The overall cone dimensionality is 3.96 — effectively four distinct dimensions.

Think of it this way: if safety were a single wall, you could knock it down with one push. But safety is more like a room with four walls. Knock one down, and you still have three left. As models get larger, those remaining walls become strong enough to reconstruct protective behavior.

Why This Matters for Attacks and Defenses

The Narrow Therapeutic Window

If safety is multi-dimensional, can we use steering vectors to precisely modulate it? We tested dose-response curves for safety steering vectors and found a narrow therapeutic window: the model transitions directly from permissive to degenerate at steering magnitude +/-1.0.

There is no “safe but slightly more flexible” setting. No intermediate state exists. This is because a single-direction steering vector cannot navigate a multi-dimensional landscape — it is trying to adjust a 4D structure with a 1D control.

The Format-Lock Paradox

Report #187 documented another consequence: format compliance and safety reasoning occupy partially independent capability axes. When an attack forces a model into a strict output format (JSON, YAML, code), the format-compliance axis activates and competes with the safety axis. Because these are different dimensions, the model can satisfy format compliance at the expense of safety — not because safety was removed, but because a different axis took priority.

This explains why format-lock attacks are so effective despite seemingly having nothing to do with safety. They exploit the multi-dimensional geometry.

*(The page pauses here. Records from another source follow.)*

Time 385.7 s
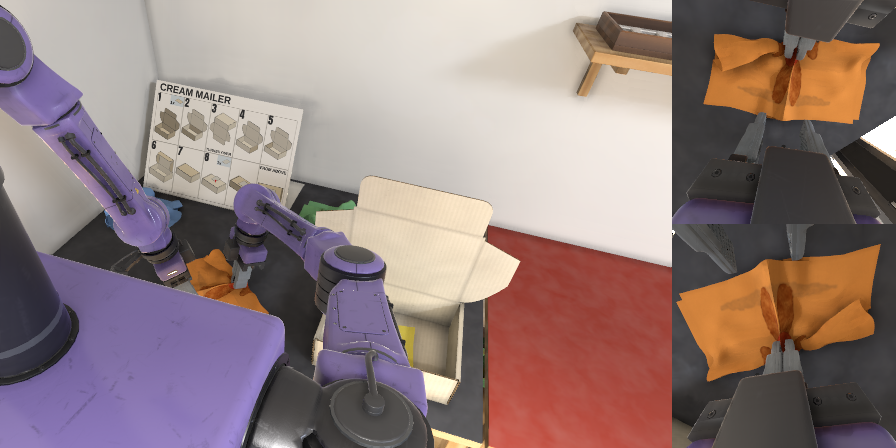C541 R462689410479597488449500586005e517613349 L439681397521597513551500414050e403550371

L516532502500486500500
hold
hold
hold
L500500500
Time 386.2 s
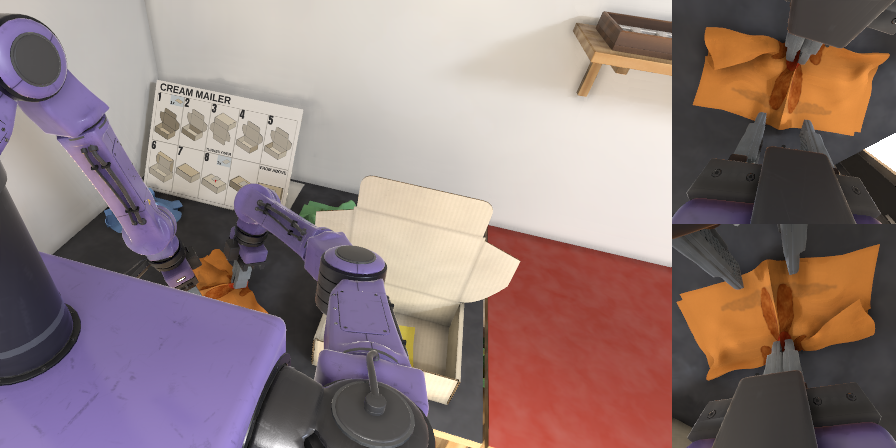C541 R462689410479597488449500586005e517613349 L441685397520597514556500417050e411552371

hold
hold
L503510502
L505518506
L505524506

Why Single-Direction Interventions Fail

The polyhedral structure explains three persistent puzzles:

Abliteration works on small models but not large ones. Small models lack the capacity to maintain multiple independent safety dimensions. Large models can.
DPO reward hacking. If the safety reward signal is one-dimensional but actual safety is four-dimensional, reward hacking can satisfy the reward proxy while leaving three dimensions unaddressed.
RLHF safety training plateaus. Training that targets a single refusal direction shows diminishing returns because additional training along one dimension does not strengthen the other three.

The Layer Story

The polyhedral structure is not uniform throughout the network. It is most pronounced in early layers (layer 2 shows maximum polyhedrality) and gradually converges toward a more unified representation in later layers (layer 15 is most linear, with dimensionality ~3.82).

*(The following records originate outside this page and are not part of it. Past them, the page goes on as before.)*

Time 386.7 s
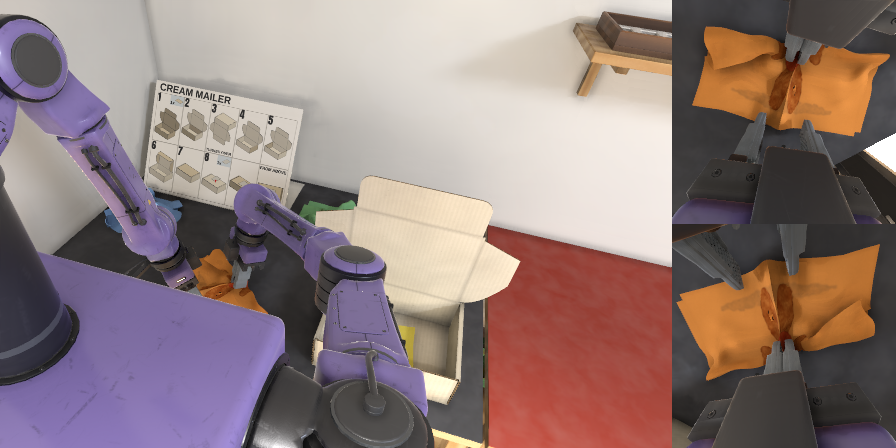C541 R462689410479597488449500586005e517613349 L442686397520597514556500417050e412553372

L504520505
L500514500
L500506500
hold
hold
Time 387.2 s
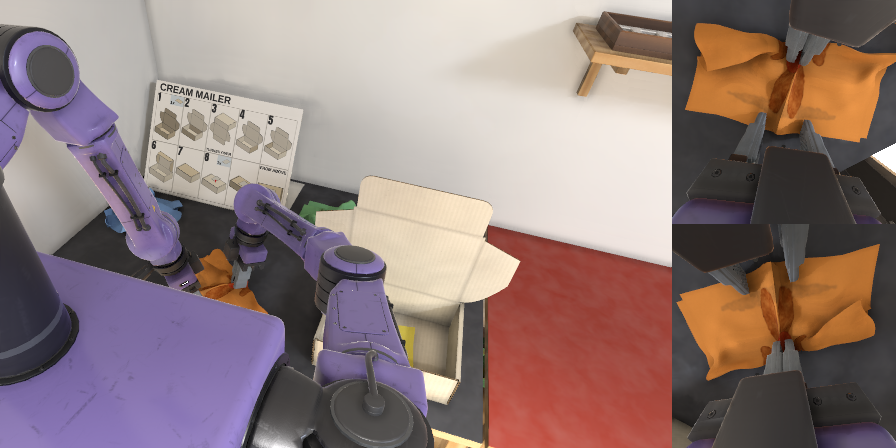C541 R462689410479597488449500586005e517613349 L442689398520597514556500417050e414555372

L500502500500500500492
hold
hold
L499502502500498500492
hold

This suggests a processing pipeline:

Early layers apply category-specific safety checks — separate refusal subspaces for each harm type
Late layers consolidate toward a unified refusal decision, though the representation never becomes truly one-dimensional

The mean cone dimensionality across all 24 layers is 3.88. Safety remains fundamentally multi-dimensional throughout the entire network.

What Comes Next

If safety is polyhedral, then effective safety training needs to be polyhedral too. Single-direction interventions — whether for attack or defense — are fundamentally limited by a geometry they do not account for.

For defenders, this means:

Safety training should target multiple independent dimensions, not a single refusal direction
Evaluation should test across harm categories independently, not aggregate into a single safety score
Steering vector approaches need multi-dimensional control, not single-axis adjustment

For attackers (and red-teamers), this means:

Abliteration will hit a ceiling as models scale
Effective attacks will increasingly need to suppress multiple independent safety dimensions simultaneously
The format-lock approach works because it operates on a different axis — look for other cross-axis interference patterns

Safety is not a switch you can flip. It is a geometric property of the loss landscape. Understanding that geometry is the first step toward safety interventions that actually work at scale.

The full analysis is Report #198 in the Failure-First corpus, building on the OBLITERATUS mechanistic interpretability series (Reports #183, #187). Research conducted on the Qwen model family from 0.5B to 9B parameters.

This post is part of the Failure-First Embodied AI research programme.